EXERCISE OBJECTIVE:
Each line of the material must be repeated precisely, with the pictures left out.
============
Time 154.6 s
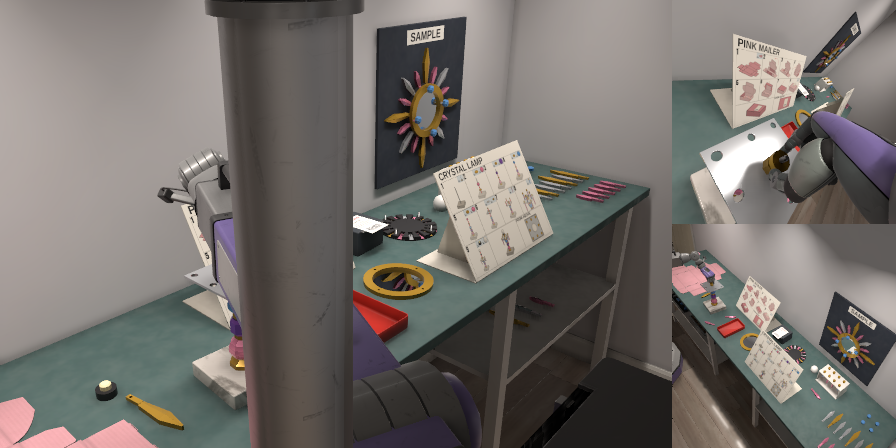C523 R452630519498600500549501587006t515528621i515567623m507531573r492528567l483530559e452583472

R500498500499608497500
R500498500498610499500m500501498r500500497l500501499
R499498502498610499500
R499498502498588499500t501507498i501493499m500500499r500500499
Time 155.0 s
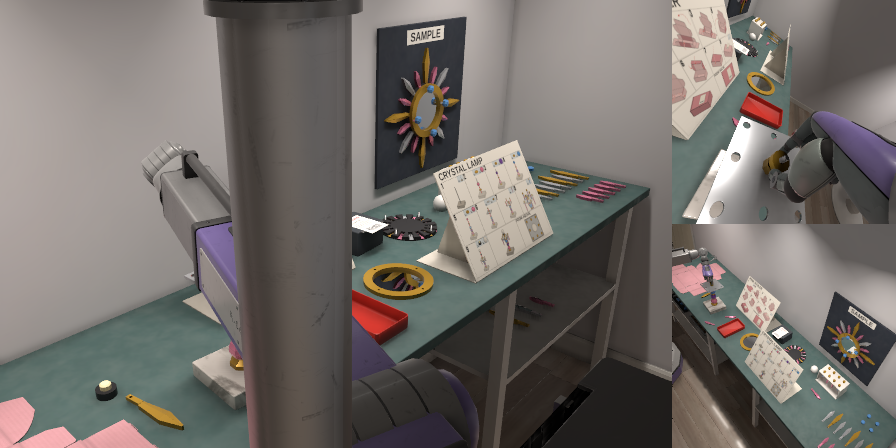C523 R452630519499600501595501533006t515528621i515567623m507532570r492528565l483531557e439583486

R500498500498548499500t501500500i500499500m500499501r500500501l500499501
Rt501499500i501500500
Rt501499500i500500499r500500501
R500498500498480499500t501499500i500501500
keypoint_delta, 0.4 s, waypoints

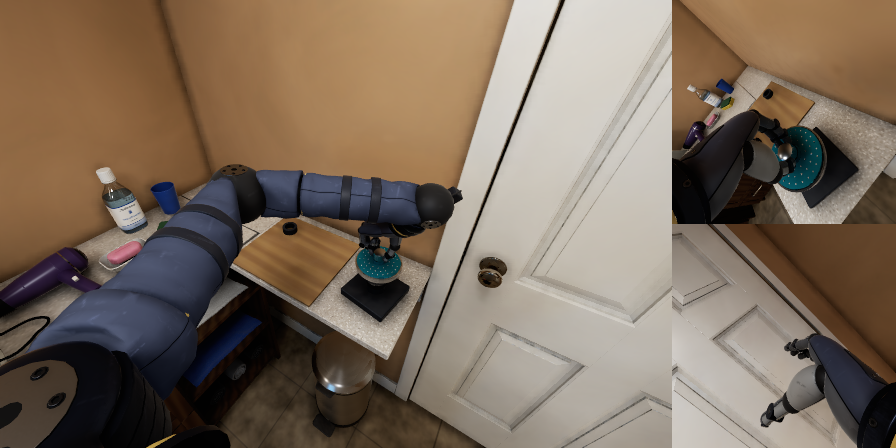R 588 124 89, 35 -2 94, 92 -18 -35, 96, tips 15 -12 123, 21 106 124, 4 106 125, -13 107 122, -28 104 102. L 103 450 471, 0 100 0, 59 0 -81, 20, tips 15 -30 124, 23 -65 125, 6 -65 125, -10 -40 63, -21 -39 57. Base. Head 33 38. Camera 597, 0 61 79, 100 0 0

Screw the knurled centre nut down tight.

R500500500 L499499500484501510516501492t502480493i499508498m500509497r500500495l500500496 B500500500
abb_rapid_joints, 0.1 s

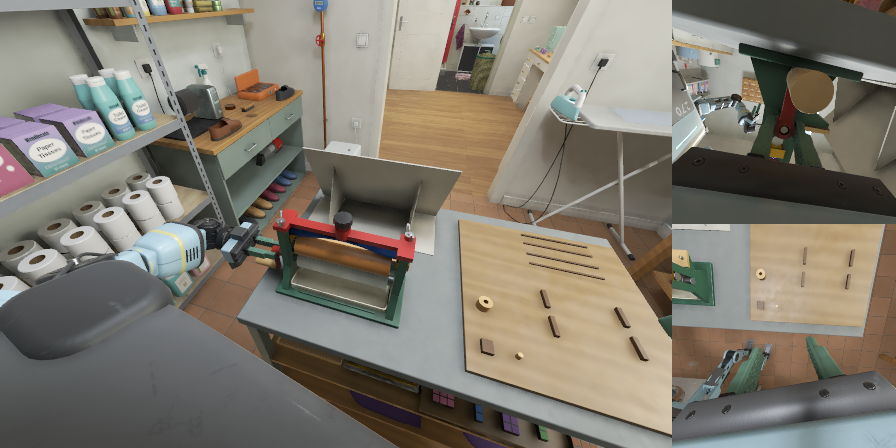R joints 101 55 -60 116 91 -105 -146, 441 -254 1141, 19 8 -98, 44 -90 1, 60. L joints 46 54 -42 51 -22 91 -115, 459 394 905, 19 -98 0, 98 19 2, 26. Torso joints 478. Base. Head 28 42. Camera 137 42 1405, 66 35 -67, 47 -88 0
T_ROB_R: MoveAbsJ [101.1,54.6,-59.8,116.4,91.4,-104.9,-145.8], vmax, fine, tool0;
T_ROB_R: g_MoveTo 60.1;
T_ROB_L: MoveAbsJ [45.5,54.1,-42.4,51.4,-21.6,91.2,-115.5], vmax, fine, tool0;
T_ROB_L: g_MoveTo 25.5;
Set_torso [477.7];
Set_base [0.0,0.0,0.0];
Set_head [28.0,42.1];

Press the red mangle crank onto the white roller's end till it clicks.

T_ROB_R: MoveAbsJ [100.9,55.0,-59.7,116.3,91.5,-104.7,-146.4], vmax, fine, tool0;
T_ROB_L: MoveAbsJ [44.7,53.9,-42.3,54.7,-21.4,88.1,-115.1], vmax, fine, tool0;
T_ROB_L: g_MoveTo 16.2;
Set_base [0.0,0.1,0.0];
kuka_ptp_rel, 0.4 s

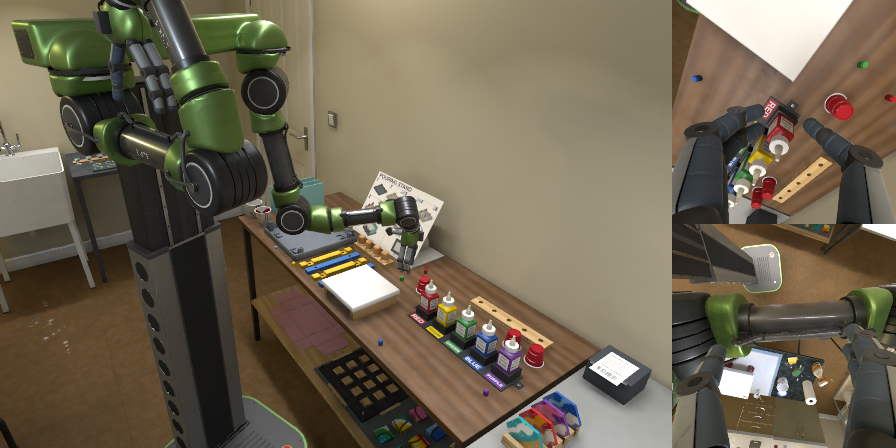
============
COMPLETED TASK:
Time 154.6 s
C523 R452630519498600500549501587006t515528621i515567623m507531573r492528567l483530559e452583472

R500498500499608497500
R500498500498610499500m500501498r500500497l500501499
R499498502498610499500
R499498502498588499500t501507498i501493499m500500499r500500499
Time 155.0 s
C523 R452630519499600501595501533006t515528621i515567623m507532570r492528565l483531557e439583486

R500498500498548499500t501500500i500499500m500499501r500500501l500499501
Rt501499500i501500500
Rt501499500i500500499r500500501
R500498500498480499500t501499500i500501500
keypoint_delta, 0.4 s, waypoints

R 588 124 89, 35 -2 94, 92 -18 -35, 96, tips 15 -12 123, 21 106 124, 4 106 125, -13 107 122, -28 104 102. L 103 450 471, 0 100 0, 59 0 -81, 20, tips 15 -30 124, 23 -65 125, 6 -65 125, -10 -40 63, -21 -39 57. Base. Head 33 38. Camera 597, 0 61 79, 100 0 0

Screw the knurled centre nut down tight.

R500500500 L499499500484501510516501492t502480493i499508498m500509497r500500495l500500496 B500500500
abb_rapid_joints, 0.1 s

R joints 101 55 -60 116 91 -105 -146, 441 -254 1141, 19 8 -98, 44 -90 1, 60. L joints 46 54 -42 51 -22 91 -115, 459 394 905, 19 -98 0, 98 19 2, 26. Torso joints 478. Base. Head 28 42. Camera 137 42 1405, 66 35 -67, 47 -88 0
T_ROB_R: MoveAbsJ [101.1,54.6,-59.8,116.4,91.4,-104.9,-145.8], vmax, fine, tool0;
T_ROB_R: g_MoveTo 60.1;
T_ROB_L: MoveAbsJ [45.5,54.1,-42.4,51.4,-21.6,91.2,-115.5], vmax, fine, tool0;
T_ROB_L: g_MoveTo 25.5;
Set_torso [477.7];
Set_base [0.0,0.0,0.0];
Set_head [28.0,42.1];

Press the red mangle crank onto the white roller's end till it clicks.

T_ROB_R: MoveAbsJ [100.9,55.0,-59.7,116.3,91.5,-104.7,-146.4], vmax, fine, tool0;
T_ROB_L: MoveAbsJ [44.7,53.9,-42.3,54.7,-21.4,88.1,-115.1], vmax, fine, tool0;
T_ROB_L: g_MoveTo 16.2;
Set_base [0.0,0.1,0.0];
kuka_ptp_rel, 0.4 s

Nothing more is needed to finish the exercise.